Flags de razão USN para o fluxo de dados crescendo ou sendo sobrescrito. Rajadas em massa de DataOverwrite são o sinal canônico do ransomware.

FILETIME

Um timestamp Windows: inteiro sem sinal de 64 bits de ticks de 100 nanossegundos desde 1601-01-01 UTC. Veja o post FILETIME para receitas de conversão.

FileReferenceNumber

Um número de entry MFT combinado a um número de sequência, empacotado em um valor de 64 bits. Rastreia um arquivo específico através da reutilização do MFT — mesma entry, sequência diferente, significa entry reciclada.

fsutil usn

A CLI suportada pela Microsoft para consultar e gerenciar o journal USN: habilitar/desabilitar, consultar tamanho, dumpar registros. Veja a referência Microsoft Learn.

hreflang

Sinal HTML/HTTP que diz aos motores de busca qual tradução de uma página servir em qual locale. Distinto do atributo lang.

MITRE ATT&CK

O framework comunitário que mapeia comportamentos adversários. Referenciamos no blog técnicas como T1486 Data Encrypted for Impact e T1074 Data Staged.

RenameOldName / RenameNewName

Flags de razão USN emitidas aos pares a cada renomeação — a metade «antes» nomeia o caminho antigo, a metade «depois» nomeia o novo.

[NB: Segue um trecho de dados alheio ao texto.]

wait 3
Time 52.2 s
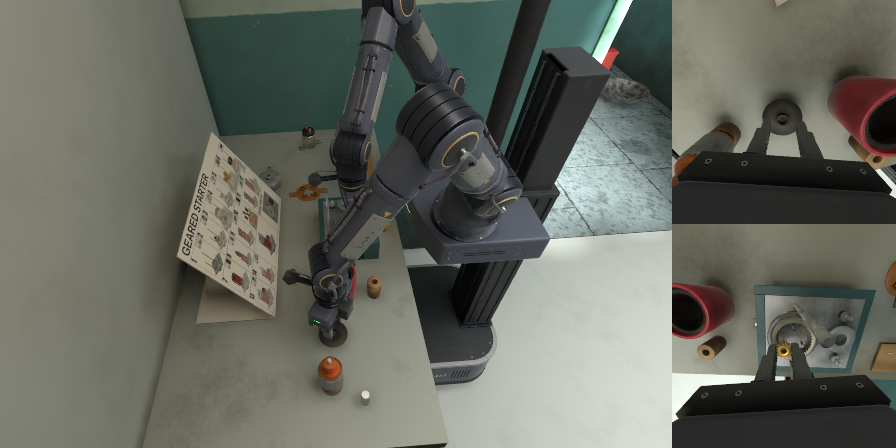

Ambos os registros compartilham o mesmo FileReferenceNumber.

Reparse point

Uma estrutura de metadados NTFS que redireciona um caminho para outro lugar — junctions, links simbólicos, pontos de montagem. Visível no journal via ReparsePointChange.

Ring buffer

O modelo de armazenamento de tamanho fixo e em ciclo do journal USN: quando o journal enche, os registros mais antigos são sobrescritos. Tamanhos padrão vão de ~10 MB em clientes a 1 GB+ em servidores.

TSK

The Sleuth Kit — a biblioteca e as ferramentas CLI open source de Brian Carrier (fls, icat, mmls…). O toolkit livre de referência para trabalho de baixo nível em filesystems.

USN

Update Sequence Number — o offset por registro dentro do journal. O campo usn de cada registro é a posição em bytes; é por isso também que o journal pode ser endereçado e seekado por USN.

Volume Shadow Copy (VSS)

O mecanismo de snapshot nativo do Windows. Snapshots podem ser montados e parseados para versões anteriores de arquivos e metadados, incluindo estados anteriores do MFT.

WebAssembly

Um formato binário portátil que roda nos navegadores em velocidade quase nativa. O módulo WASM do USN Parser tem ~105 KB e parseia 720k registros em ~1,4 s num Macbook recente.